Whenever you have completed a significant addition or change to the document -- this may be a completed or edited paragraph, something that takes no longer than about 30 minutes of work, you need to commit and push your changes so that others can pull them onto their computers.
git add [FILE YOU WERE EDITING]
git commit -m "Your commit message goes here"
git pull -r           # this is to pull in any changes by others!
git push
Please give sensible commit messages so that we others know what you changed!

(5) Looking at the history of changes and checking the status of your repo.
That's very easy! First pull in all recent changes via git pull -r. Then use git log to browse through the repository history. Try git status to see what the status of your repo is. This will tell you which files have changed and should be committed. It will also tell you which files you have not yet added (i.e. "untracked" files).

(6) Golden Rules
Working with version controlled documents is easy and painless as long as you obey two simple rules:
  1. Always git pull -r before starting to edit.
  2.  Extremely frequently:
    git add [FILE]
    git commit -m "[COMMIT MESSAGE]"
    git pull -r
    git push
If you stick to these rules, working collaboratively on the same document will be easy and conflicts will be rare.

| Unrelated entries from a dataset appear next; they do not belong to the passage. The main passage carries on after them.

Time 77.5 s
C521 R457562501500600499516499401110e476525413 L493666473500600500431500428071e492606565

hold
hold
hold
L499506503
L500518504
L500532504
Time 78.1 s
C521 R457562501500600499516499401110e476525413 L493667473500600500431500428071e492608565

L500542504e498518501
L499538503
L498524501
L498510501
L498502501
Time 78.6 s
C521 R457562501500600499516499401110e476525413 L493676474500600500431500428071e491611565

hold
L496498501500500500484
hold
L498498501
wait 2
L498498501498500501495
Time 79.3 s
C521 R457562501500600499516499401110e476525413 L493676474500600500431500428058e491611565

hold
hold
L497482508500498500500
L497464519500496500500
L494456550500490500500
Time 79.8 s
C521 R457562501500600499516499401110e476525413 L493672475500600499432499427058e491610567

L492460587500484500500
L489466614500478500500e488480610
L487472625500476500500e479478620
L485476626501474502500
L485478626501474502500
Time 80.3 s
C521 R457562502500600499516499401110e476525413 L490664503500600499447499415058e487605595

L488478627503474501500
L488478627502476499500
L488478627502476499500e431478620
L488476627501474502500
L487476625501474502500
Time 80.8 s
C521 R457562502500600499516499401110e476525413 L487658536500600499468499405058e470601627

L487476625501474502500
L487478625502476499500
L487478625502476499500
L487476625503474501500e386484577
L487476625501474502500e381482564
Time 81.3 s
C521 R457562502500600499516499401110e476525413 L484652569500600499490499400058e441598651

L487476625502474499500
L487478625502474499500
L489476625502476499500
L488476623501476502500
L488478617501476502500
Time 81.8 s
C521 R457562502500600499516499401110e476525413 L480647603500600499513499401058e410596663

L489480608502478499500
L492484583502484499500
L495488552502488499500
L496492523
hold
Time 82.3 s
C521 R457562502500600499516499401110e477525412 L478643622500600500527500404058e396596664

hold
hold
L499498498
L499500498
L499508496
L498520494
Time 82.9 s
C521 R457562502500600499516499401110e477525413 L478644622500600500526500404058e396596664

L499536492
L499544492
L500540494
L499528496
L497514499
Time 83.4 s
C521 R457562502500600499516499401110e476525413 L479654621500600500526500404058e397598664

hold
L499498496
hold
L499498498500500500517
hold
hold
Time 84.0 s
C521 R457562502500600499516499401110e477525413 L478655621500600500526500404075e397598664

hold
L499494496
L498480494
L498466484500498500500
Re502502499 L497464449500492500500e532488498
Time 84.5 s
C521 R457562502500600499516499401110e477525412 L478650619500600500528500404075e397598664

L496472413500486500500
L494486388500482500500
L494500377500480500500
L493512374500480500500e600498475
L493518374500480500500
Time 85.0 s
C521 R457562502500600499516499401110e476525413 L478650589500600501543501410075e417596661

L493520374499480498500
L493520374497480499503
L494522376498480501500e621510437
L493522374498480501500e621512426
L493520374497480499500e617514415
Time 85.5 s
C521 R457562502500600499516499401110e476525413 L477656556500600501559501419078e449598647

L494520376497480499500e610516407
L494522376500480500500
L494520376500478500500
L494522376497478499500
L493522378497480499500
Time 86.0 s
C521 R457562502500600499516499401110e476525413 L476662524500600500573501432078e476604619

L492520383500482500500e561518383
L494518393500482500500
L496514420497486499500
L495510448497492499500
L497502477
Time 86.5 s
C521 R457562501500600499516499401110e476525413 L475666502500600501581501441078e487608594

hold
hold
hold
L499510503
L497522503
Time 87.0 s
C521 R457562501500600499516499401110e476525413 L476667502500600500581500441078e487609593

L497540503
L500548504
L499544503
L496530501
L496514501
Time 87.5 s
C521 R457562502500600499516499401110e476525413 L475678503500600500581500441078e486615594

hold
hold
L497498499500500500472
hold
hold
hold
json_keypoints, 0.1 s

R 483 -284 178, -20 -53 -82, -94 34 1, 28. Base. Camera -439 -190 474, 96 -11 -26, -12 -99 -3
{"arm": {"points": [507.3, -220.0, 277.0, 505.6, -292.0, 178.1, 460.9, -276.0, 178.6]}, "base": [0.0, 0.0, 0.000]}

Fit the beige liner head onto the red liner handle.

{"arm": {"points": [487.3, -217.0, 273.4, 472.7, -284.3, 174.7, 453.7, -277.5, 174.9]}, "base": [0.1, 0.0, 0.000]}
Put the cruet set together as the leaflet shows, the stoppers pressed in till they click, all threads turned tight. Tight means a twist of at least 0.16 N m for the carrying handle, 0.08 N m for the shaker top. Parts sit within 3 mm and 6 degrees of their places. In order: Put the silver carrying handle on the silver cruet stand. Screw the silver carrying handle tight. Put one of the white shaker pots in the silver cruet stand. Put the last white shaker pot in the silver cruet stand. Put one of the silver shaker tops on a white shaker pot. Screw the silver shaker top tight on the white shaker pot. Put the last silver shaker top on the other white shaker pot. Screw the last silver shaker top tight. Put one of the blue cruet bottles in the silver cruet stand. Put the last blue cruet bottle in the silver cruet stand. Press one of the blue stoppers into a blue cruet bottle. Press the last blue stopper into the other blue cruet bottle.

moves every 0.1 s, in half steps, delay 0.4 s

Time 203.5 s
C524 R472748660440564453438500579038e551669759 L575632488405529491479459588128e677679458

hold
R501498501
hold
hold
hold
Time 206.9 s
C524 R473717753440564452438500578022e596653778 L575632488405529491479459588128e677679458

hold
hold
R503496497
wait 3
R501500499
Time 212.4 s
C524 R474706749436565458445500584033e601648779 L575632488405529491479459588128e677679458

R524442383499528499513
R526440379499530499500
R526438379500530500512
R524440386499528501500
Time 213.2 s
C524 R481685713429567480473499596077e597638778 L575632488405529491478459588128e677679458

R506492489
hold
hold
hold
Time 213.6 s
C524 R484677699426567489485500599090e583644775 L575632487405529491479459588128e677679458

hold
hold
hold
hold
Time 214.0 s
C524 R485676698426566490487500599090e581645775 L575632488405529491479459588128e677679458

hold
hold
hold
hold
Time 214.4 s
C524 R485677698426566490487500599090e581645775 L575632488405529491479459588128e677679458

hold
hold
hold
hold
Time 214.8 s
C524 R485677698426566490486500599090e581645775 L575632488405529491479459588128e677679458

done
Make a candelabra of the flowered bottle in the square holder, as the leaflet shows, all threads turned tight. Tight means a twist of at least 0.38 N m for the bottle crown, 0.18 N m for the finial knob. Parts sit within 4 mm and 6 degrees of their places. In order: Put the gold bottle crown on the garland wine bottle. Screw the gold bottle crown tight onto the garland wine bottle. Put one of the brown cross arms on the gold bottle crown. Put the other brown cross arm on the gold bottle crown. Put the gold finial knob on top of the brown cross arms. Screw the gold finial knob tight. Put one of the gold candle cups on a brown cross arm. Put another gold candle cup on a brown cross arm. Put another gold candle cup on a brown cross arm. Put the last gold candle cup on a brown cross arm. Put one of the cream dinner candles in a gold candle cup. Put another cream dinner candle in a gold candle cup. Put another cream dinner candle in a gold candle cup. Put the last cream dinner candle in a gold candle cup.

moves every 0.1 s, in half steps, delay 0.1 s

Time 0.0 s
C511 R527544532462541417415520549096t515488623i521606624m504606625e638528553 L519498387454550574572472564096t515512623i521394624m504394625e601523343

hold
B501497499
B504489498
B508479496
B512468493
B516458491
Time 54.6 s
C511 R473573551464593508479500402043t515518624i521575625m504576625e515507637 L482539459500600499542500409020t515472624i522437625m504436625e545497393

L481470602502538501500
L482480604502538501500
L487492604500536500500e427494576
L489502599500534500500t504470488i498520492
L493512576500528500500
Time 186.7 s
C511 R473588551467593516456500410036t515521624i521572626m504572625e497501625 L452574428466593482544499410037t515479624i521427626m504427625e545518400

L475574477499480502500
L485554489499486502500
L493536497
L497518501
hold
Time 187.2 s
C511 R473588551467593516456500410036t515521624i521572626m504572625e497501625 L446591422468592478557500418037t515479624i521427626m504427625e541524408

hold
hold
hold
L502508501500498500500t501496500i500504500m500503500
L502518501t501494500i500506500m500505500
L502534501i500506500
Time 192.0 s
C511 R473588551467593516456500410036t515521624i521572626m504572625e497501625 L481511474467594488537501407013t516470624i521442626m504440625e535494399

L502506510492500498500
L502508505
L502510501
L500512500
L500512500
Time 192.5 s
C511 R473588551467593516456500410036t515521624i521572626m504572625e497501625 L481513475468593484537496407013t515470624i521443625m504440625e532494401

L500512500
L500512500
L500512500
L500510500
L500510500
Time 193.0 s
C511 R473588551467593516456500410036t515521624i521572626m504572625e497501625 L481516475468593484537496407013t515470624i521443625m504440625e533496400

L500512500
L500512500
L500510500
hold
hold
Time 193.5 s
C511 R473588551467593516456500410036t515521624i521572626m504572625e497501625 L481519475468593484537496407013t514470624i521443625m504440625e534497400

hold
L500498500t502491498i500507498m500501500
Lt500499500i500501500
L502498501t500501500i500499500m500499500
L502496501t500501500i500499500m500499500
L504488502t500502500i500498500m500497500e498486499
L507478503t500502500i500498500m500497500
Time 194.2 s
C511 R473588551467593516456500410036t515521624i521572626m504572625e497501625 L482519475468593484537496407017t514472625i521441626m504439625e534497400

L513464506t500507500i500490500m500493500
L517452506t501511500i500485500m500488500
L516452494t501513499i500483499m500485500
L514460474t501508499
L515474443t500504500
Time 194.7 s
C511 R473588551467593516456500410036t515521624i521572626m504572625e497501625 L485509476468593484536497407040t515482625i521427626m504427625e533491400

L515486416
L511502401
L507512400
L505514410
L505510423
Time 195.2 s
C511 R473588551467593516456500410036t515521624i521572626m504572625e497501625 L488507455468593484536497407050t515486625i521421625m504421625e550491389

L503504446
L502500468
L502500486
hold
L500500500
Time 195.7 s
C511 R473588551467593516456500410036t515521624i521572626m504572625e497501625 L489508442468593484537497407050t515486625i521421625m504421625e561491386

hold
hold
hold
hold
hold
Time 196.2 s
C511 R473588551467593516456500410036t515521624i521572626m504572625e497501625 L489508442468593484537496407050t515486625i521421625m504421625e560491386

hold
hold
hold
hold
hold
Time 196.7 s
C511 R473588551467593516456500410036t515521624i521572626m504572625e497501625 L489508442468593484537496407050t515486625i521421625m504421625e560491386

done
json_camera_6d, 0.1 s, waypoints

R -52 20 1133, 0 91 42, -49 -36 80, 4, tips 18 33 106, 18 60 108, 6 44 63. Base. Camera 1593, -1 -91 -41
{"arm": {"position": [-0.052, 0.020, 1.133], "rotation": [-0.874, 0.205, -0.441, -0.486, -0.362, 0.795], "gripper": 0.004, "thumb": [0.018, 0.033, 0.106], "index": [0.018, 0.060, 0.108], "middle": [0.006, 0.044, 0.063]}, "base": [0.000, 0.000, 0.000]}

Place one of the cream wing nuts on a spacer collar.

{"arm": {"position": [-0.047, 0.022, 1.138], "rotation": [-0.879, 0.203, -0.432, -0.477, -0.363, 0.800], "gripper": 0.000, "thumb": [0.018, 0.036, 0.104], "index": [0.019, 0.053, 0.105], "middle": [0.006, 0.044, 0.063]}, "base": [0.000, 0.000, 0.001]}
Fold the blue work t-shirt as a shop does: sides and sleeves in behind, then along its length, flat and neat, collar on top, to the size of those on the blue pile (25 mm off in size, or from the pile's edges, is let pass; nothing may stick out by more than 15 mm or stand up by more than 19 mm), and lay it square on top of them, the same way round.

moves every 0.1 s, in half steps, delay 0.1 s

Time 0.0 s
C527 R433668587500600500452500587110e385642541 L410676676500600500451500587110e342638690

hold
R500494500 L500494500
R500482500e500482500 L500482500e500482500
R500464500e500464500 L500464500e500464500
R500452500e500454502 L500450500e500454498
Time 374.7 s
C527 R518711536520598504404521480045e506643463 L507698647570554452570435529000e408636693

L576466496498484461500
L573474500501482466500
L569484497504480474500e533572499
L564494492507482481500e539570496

(7) Adding additional files to the repo
That's easy!
git add [FILENAME]
git commit -m "Added file [FILENAME] to repo"
git pull -r
git push
(8) Resolving merge conflicts
Oh boy. Somebody was editing the same portion of text you were editing (did you perhaps not sufficiently frequently commit and push?!?). You now need to resolve the conflict. Let's do this by example. Let's say you were editing a file called Readme.md. You added, committed, then pulled and ended up with the following git merge error:
remote: Counting objects: 5, done.
remote: Total 3 (delta 0), reused 3 (delta 0) Unpacking objects: 100% (3/3), done.
From github.com:hypercott/ay190test
23ae277..b13d53f master -> origin/master Auto-merging README.md
CONFLICT (content): Merge conflict in README.md
Automatic merge failed; fix conflicts and then commit the result.
Good luck! You now need to resolve the conflict. Let's look at the (hypothetical) file in question.
$ cat README.md 
ay190test 
========= 
<<<<<<< HEAD 
Test345 
=======
Test3
>>>>>>> b13d53f9cf6a8fe5b58e3c9c103f1dab84026161
git has conveniently inserted information on what the conflict is. The stuff right beneath <<<<<< HEAD is what is currently in the remote repository and the stuff just below the ======= is what we have locally. Let’s say you know your local change is correct. Then you edit the file and remove the remote stuff and all conflict stuff around it.
$ cat README.md 
ay190test 
=========
Test3
Next you git add and git commit the file, then you execute git push to update the remote with your local change. This resolves the conflict and all is good!